NORTH Korea is restoring facilities at its Yongbyon nuclear reactor, the source of weapons-grade plutonium in the past, South Korea’s defence ministry says.
“North Korea is restoring nuclear facilities and continuing maintenance activities at Yongbyon,” a spokesman quoted Defence Minister Kim Tae-Young as telling parliament yesterday.
“It is engaged in new construction and large-scale excavation,” he said.
An unidentified government official was quoted by Dong-A Ilbo newspaper as saying that two rectangular buildings were being built next to the site of a cooling tower demolished in 2008.
A private US research institute reported last week that new construction or excavation was under way at Yongbyon near the site of the former cooling tower.
The Washington-based Institute for Science and International Security (ISIS) said tracks made by heavy machinery along with construction or excavation equipment were visible in satellite photos.
ISIS said there appeared to be ongoing construction of two small buildings next to the site of the cooling tower at Yongbyon.
The North blew up the tower in June 2008 in front of foreign media to dramatise its commitment to nuclear disarmament.
The institute said the purpose of the work is unclear but bears watching.
Yongbyon was the source of plutonium for an atomic weapons programme. The country’s stockpile is believed to be enough for six to eight bombs.
North Korean Vice Foreign Minister Pak Kil-Yon told the United Nations last week his country must strengthen its nuclear deterrent in the face of what he called threats from the United States.

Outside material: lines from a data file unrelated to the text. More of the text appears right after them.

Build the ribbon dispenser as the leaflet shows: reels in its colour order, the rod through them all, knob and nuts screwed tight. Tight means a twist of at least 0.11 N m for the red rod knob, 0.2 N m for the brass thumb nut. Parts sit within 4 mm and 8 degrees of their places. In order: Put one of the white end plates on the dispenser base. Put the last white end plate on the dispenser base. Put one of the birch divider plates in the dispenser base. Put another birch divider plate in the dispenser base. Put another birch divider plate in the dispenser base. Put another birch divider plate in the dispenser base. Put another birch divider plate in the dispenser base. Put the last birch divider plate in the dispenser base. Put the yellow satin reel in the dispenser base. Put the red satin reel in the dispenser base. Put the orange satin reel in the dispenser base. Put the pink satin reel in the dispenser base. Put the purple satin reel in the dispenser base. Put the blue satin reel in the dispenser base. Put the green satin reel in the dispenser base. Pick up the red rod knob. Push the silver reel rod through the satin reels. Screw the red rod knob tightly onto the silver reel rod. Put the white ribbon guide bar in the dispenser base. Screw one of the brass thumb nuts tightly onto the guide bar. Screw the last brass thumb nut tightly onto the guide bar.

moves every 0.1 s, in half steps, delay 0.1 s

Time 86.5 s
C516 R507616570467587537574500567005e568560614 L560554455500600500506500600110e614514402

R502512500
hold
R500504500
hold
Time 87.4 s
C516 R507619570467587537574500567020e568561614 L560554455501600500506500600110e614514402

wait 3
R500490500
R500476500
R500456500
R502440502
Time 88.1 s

The North shut down Yongbyon in July 2007 under a six-nation aid-for-disarmament accord. The following summer it destroyed the cooling tower.

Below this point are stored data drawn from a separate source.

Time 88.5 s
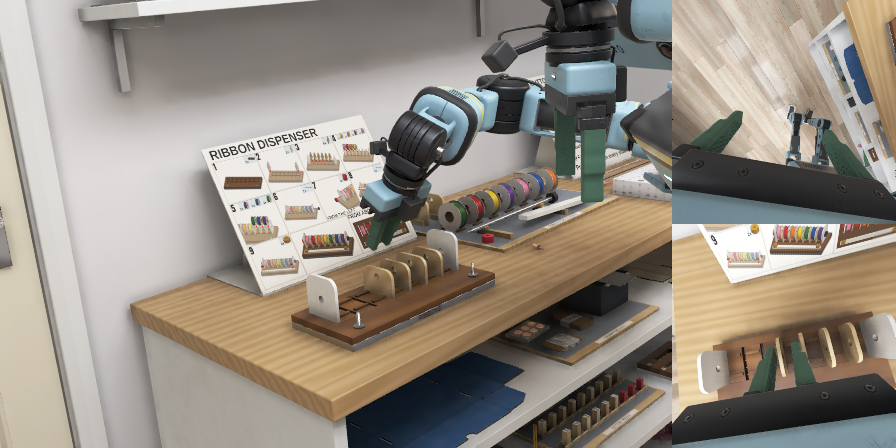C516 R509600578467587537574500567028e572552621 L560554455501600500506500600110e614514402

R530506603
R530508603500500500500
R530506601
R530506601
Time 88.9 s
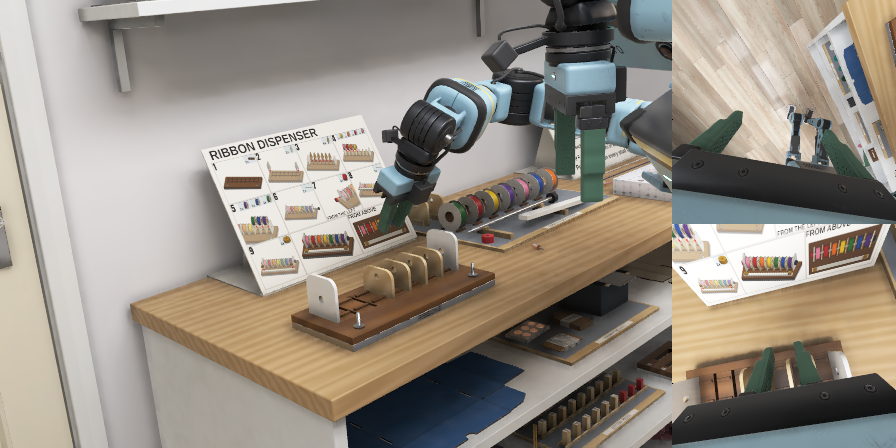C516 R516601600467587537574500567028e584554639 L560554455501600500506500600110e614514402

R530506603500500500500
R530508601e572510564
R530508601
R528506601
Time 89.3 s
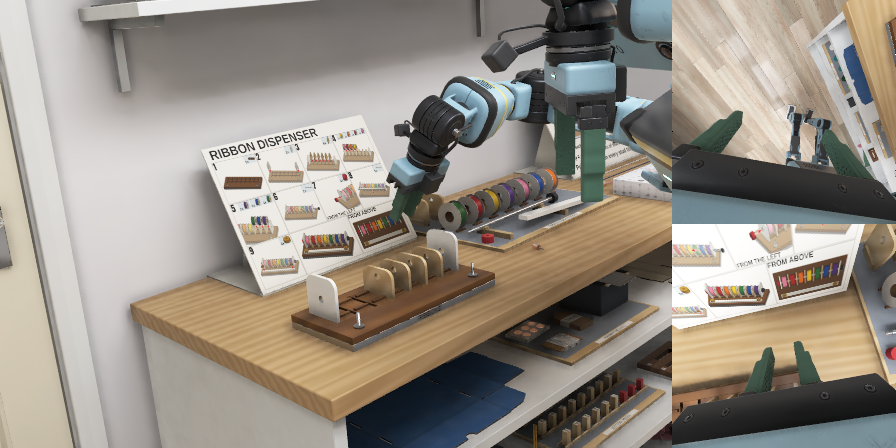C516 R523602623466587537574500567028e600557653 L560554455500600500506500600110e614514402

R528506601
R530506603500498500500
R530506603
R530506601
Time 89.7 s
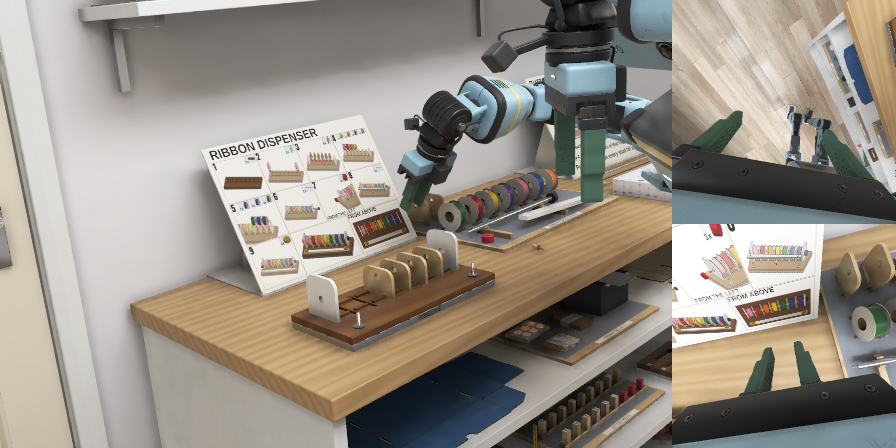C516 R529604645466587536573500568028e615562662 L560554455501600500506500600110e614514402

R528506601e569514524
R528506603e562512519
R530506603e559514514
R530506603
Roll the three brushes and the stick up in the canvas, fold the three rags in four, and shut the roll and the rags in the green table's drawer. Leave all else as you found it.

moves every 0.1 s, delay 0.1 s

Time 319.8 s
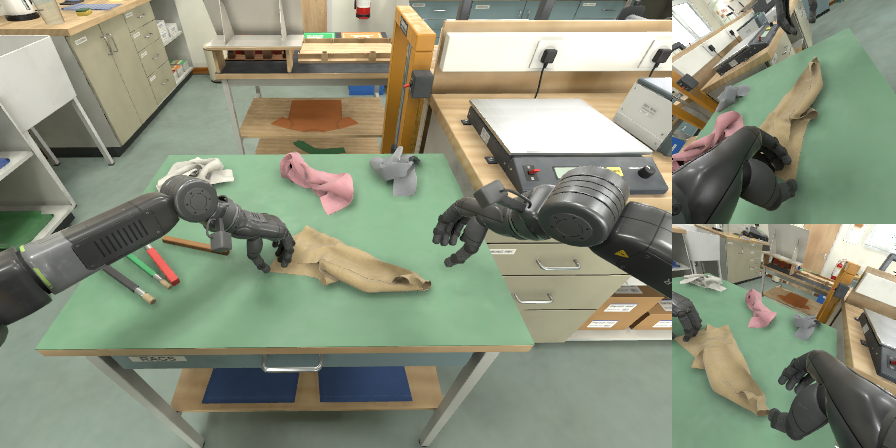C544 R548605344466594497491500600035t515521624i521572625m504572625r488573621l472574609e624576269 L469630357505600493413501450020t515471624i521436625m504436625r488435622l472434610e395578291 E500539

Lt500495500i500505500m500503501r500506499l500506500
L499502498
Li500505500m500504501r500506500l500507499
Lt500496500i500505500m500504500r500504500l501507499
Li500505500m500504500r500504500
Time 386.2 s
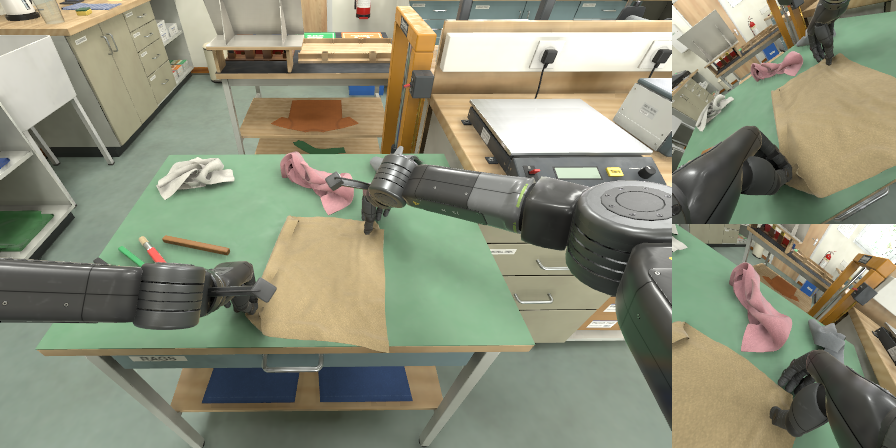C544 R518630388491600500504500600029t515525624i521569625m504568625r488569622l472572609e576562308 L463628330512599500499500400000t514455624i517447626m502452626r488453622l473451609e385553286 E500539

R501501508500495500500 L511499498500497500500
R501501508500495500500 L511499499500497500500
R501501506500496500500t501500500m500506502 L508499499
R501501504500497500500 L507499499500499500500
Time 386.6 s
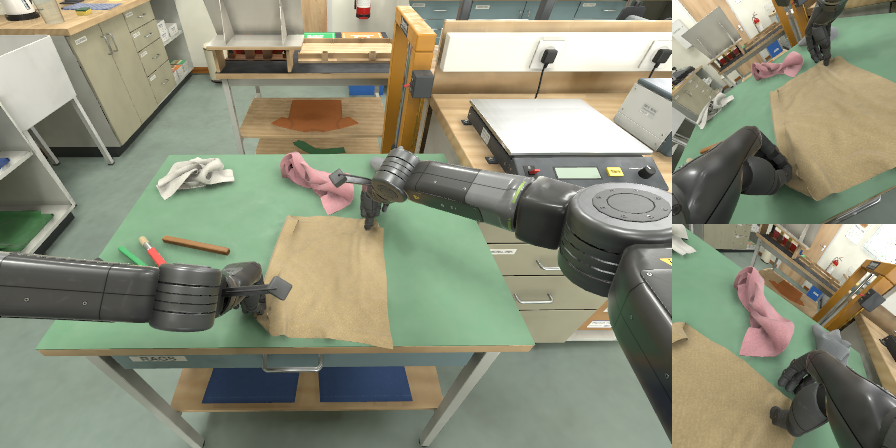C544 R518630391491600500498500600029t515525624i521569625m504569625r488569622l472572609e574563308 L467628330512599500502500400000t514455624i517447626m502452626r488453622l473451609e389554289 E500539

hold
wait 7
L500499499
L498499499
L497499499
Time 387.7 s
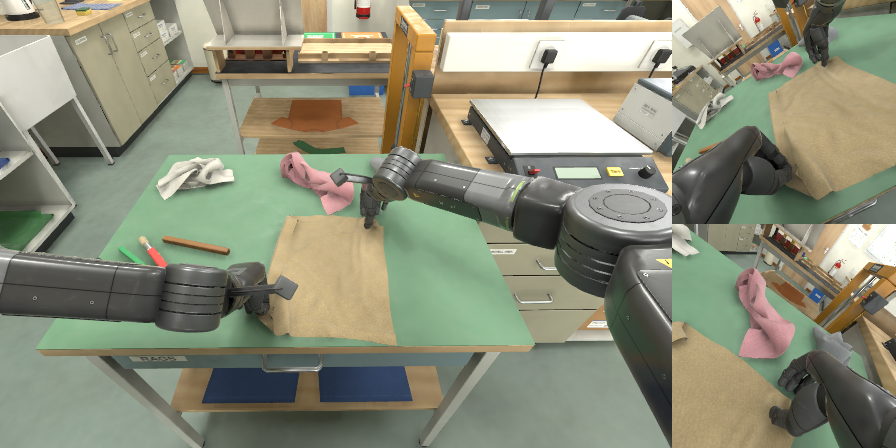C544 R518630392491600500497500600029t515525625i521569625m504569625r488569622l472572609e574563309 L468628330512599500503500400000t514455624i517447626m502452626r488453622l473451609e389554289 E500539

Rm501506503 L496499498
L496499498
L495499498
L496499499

But six-party talks bogged down in December 2008 over ways to verify the North’s denuclearisation. In April 2009 Pyongyang abandoned the talks and said it had resumed reprocessing spent fuel roads to make weapons-grade plutonium.
In May 2009 it conducted an atomic weapons test, its second.
The North has indicated willingness in principle to return to the six-party talks. But it says it wants separate talks with the United States about signing a permanent peace treaty on the peninsula.